Fünf Tage lang ist eine Gruppe von 16 Mitgliedern der Sektion Isny des Deutschen Alpenvereins den TMB Schildern gefolgt, nicht auf den Mont Blanc sondern um den höchsten Berg der Alpen.
Nachdem vor zwei Jahren eine DAV-Gruppe den südlichen Teil des Mont Blanc Massives umrundet hat, war jetzt der nordöstliche Teil das Ziel. Ausgangspunkt war der Col Forclaz oberhalb Martigny. Von dort wanderten die je acht Frauen und Männer in Tagesetappen von sechs bis sieben Stunden mit vier Übernachtungen in zwei schweizer und zwei italienischen Hütten nach Courmayeur dem italienischen Bergsportort.
Am ersten Tag nach 5 Stunden Anfahrt gings durch Wald und Almweiden hinauf, immer wieder mit Tiefblick ins Rhonetal und nach Martigny, über den Höhenrücken Fontaine hinab nach Champex und nochmals hoch zur Hütte Relais d´Arpette. Aufstieg 900 m, Abstieg 800 m, 6 Stunden.


Der zweite Tag begann mit einem Abstieg entlang einem Bergbach und einer Bisse, das sind Bewässerungssysteme, hinab nach Champex-Lac, am See entlang und weiter abwärts noch Issert vorbei an vielen Tierfiguren aus Holz. Nach einer Kaffepause und Busfahrt durch das schöne Tal lag noch der Aufstieg von La Fouly bis zur Alpage de la Peule vor uns. Die Walliser Kampfkühe schauten uns gelangweilt zu, weiter oben säumten viele Purpurenziane unsern Pfad. Auf der einfachen urigen Alpe ließ sich das Wanderleben genießen. Aufstieg 800 m, Abstieg 600 m, 6 Stunden.

Am dritten Tag, ein herrlicher Morgen und der Aufstieg über Almweiden zum Pass Grand Col Ferret auf 2.537 m war wunderschön. Die Sportlichen machten noch einen Abstecher auf den Tete de Ferret auf 2714 m mit grandiosem Blick zu den Südwänden des Mont Blanc Massivs und der Grande Jorasse, bevors weiterging ins Italienische Val Ferret zur Rifugio Elena. Unterwegs fanden wir einen schönen Brotzeitplatz inmitten einem Meer von Weidenröschen. Nach der Kaffeepause kam noch der kurze Abstieg nach Arnuva und der Aufstieg und Höhenweg zum Quartier Rifugio Bonatti. Die Wiese voll mit zirpenden Grashüpfern, aber keine Schlangen. Die Freude über den günstigen italienischen Wein (in der Schweiz sauteuer) war ein paar Mitwanderern mit der Zeit zu Kopf gestiegen. Aufstieg und Abstieg 1000 m, 7 Stunden.
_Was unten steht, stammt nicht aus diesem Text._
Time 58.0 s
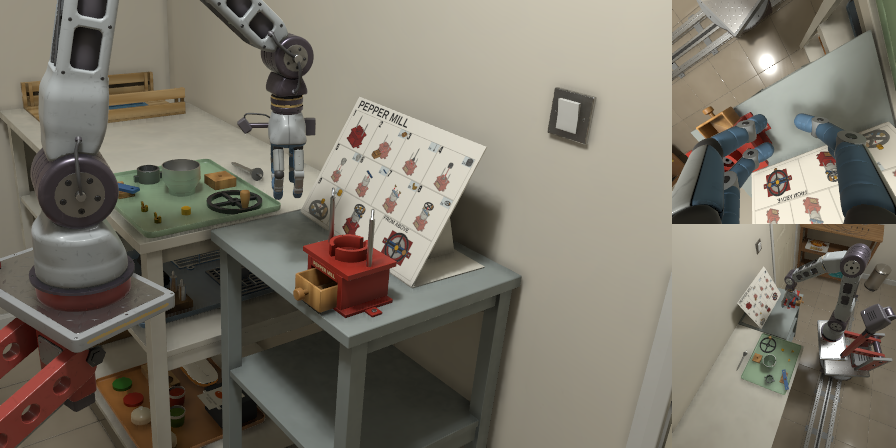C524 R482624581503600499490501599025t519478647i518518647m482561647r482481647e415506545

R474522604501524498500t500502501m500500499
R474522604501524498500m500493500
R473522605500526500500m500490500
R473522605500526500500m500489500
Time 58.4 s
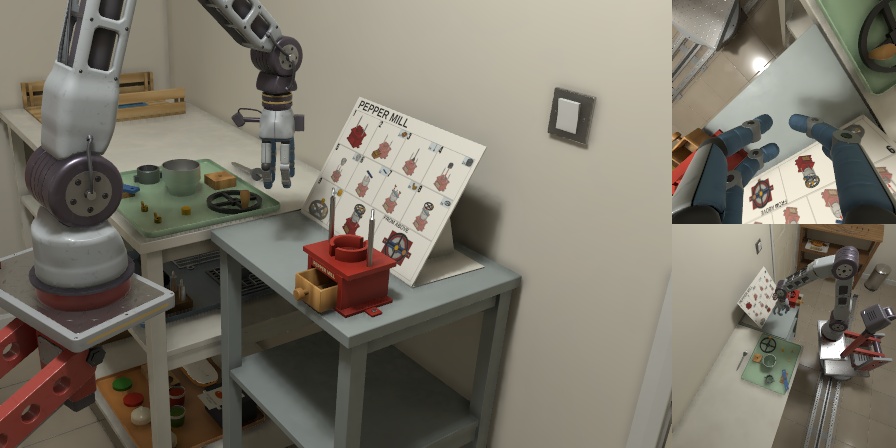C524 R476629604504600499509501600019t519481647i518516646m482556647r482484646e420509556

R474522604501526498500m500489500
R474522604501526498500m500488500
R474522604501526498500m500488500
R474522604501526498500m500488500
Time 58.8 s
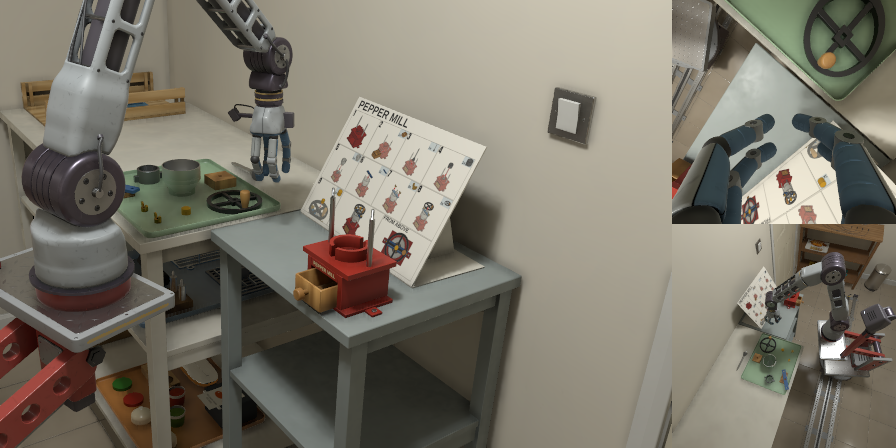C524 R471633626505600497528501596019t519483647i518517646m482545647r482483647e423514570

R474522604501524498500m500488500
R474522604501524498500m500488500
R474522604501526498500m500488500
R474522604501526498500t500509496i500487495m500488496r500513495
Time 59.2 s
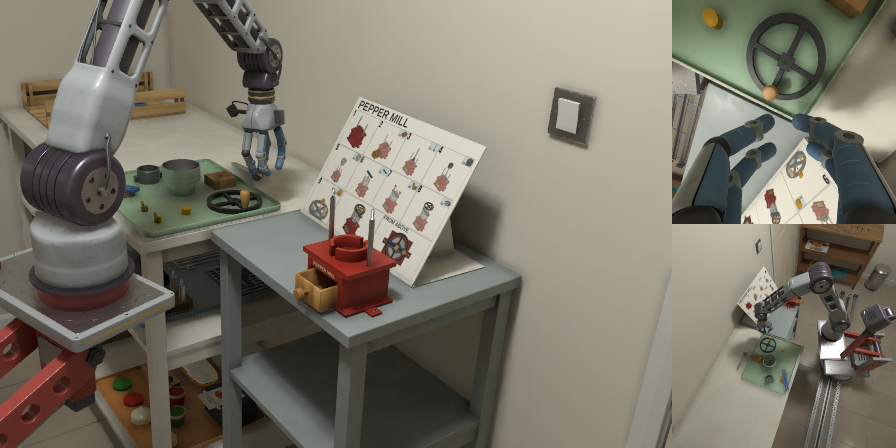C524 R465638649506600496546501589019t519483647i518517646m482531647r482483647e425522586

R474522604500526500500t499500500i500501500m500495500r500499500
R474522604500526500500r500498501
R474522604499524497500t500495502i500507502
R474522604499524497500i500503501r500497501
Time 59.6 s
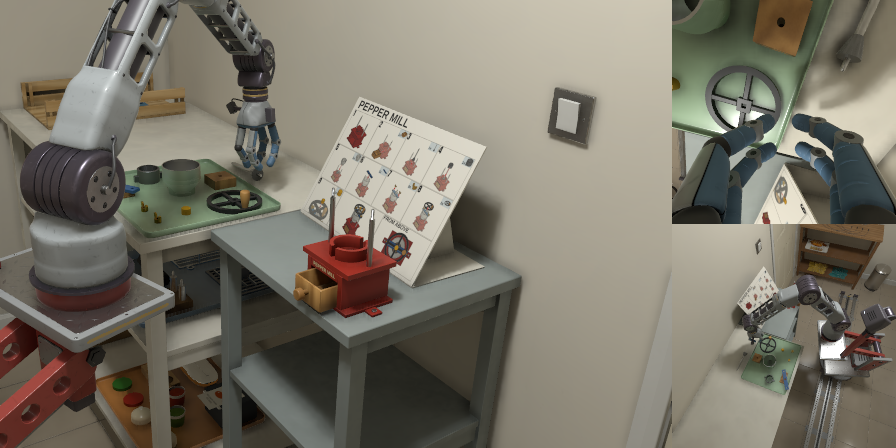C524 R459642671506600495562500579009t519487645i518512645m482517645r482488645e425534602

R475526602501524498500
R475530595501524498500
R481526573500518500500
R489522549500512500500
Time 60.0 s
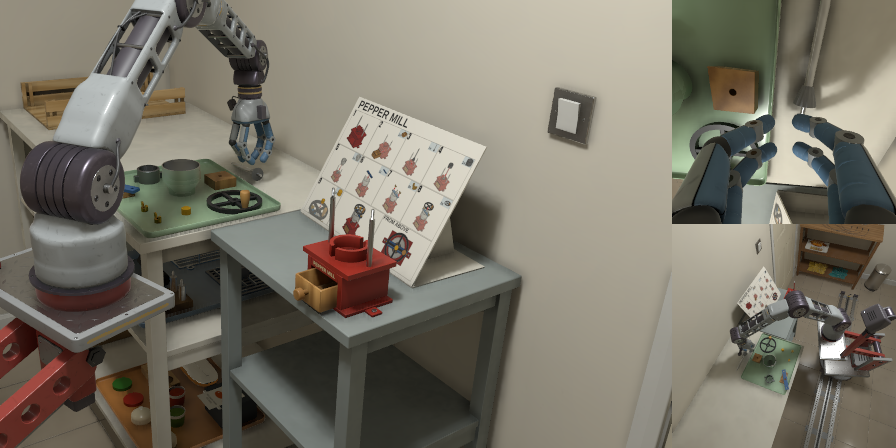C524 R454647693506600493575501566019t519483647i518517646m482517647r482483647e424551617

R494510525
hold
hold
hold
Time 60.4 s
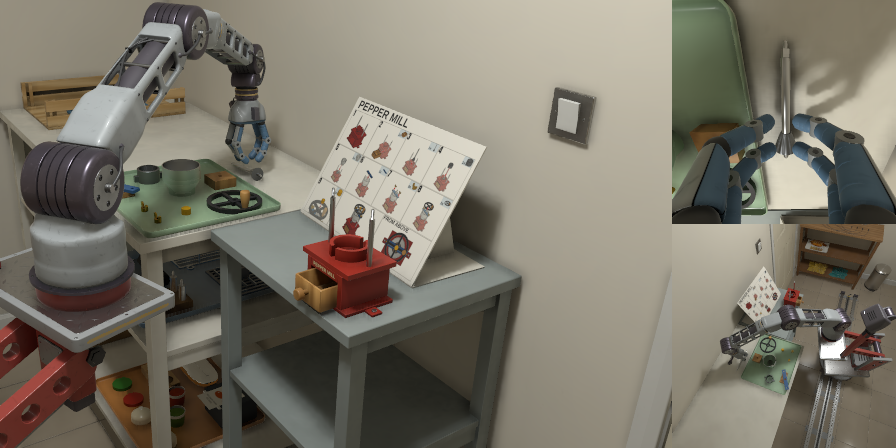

Am vierten Tag gings weiter hoch über dem Val Ferret hinauf zum Pass Col d´entre deux Sauts auf 2.524 m und den Testa auf 2729 m. Herrliche Blicke über Nebelschwaden zu Mont Blanc und Grande Jorasse und viele Edelweiß belohnten uns für den Aufstieg. Weiter wanderten wir durch das Kar von Tsa de Secheron wieder hoch auf den Testa Bernarda und den langen Höhenrücken Richtung Rifugio Bertone, eine einfache Hütte. Kaum an der Hütte angekommen, schon erwartete uns ein kräftiger Regenschauer mit Gewitter. Aufstieg und Abstieg 1000 m, 6,5 Stunden.

Der letzte Tag begann mit dem Abstieg nach Courmayeur zum schon wartenden Bus nach Chamonix. Dort gleich weiter mit der Gondelbahn hinauf nach Planpraz mit herrlicher Sicht auf die ganze Mont Blanc Gruppe und den riesigen Gletschern. Nach Kaffee und Fototermin wanderten wir auf dem Grand Balcon Sud, also dem großen Südbalkon mit wunderbarer Aussicht auf das ganze Massiv bis zur Flegere Hütte. Hier kann man die Tour ausklingen lassen. Die Bahn brachte uns nach unten und der Bus zu unseren Autos. Aufstieg 200 m, Abstieg 1000 m, 6 Stunden.